A cyberespionage attack, identified by Symantec as Dragonfly, has targeted energy grid operators, major electricity generation firms, petroleum pipeline operators, and energy industry industrial equipment providers located primarily in the United States, Spain, France, Italy, Germany, Turkey, and Poland. According to Symantec, the attackers used the malware only to spy on system operations, but could have used the remote-access functionality to cause serious damage if they had decided to. With infections reaching 1,018 organizations across 84 countries, ranging from grid operators to gas pipelines, the scope of the damage would have been considerable.
Symantec reports that the Dragonfly group is well resourced and is capable of launching attacks through a number of different vectors. Dragonfly bears the hallmarks of a state-sponsored operation, displaying a high degree of technical capability. The group is able to mount attacks through multiple vectors and compromise numerous third party websites in the process. Dragonfly has targeted multiple organizations in the energy sector over a long period of time. Its current main motive appears to be cyberespionage, with potential for sabotage a definite secondary capability.
Analysis of the compilation timestamps on the malware used by the attackers indicate that the group mostly worked between Monday and Friday, with activity mainly concentrated in a nine-hour period that corresponded to a 9am to 6pm working day in the UTC +4 time zone. Based on this information, it is likely the attackers are based in Eastern Europe.
The Dragonfly group has used at least three infection tactics against targets in the energy sector.

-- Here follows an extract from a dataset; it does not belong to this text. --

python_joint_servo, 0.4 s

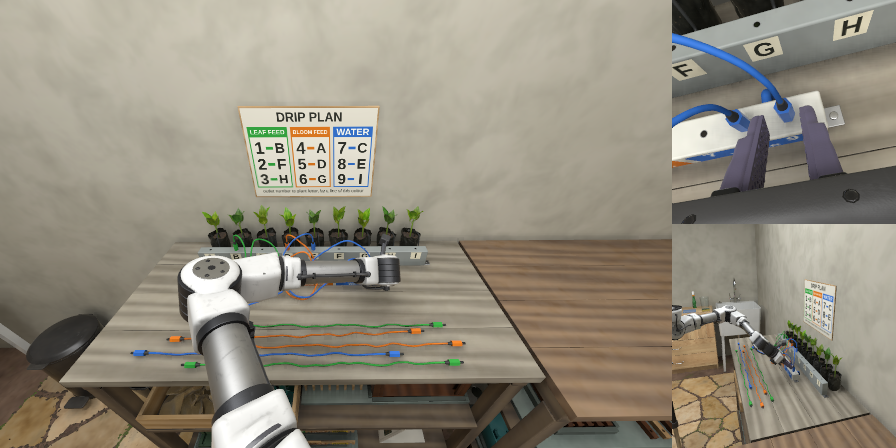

- The earliest method was an email campaign, which saw selected executives and senior employees in target companies receive emails containing a malicious PDF attachment. Infected emails had one of two subject lines: “The account” or “Settlement of delivery problem”. All of the emails were from a single Gmail address. The spam campaign began in February 2013 and continued into June 2013. Symantec identified seven different organizations targeted in this campaign. The number of emails sent to each organization ranged from one to 84.
- The next method involved watering hole attacks, comprising a number of energy-related websites and injecting an iframe into each which redirected visitors to another compromised legitimate website hosting the Lightsout exploit kit. Lightsout exploits either Java or Internet Explorer in order to drop Oldrea or Karagany on the victim’s computer. The fact that the attackers compromised multiple legitimate websites for each stage of the operation is further evidence that the group has strong technical capabilities.
- The most ambitious attack vector used by Dragonfly was the compromise of a number of legitimate software packages. Three different ICS equipment providers were targeted and malware was inserted into the software bundles they had made available for download on their websites. All three companies made equipment that is used in a number of industrial sectors, including energy.
The Dragonfly group is technically adept and able to think strategically. Given the size of some of its targets, the group found a “soft underbelly” by compromising their suppliers, which are invariably smaller, less protected companies.
To counter this type of threat it has been recommended that utilities should be spending 15-20% of their IT budget on cybersecurity.
NRECA Cooperative Research Network (CRA) has prepared a guide on implementing a cybersecurity system for electric power utilities with a U.S. Department of Energy (DoE) grant.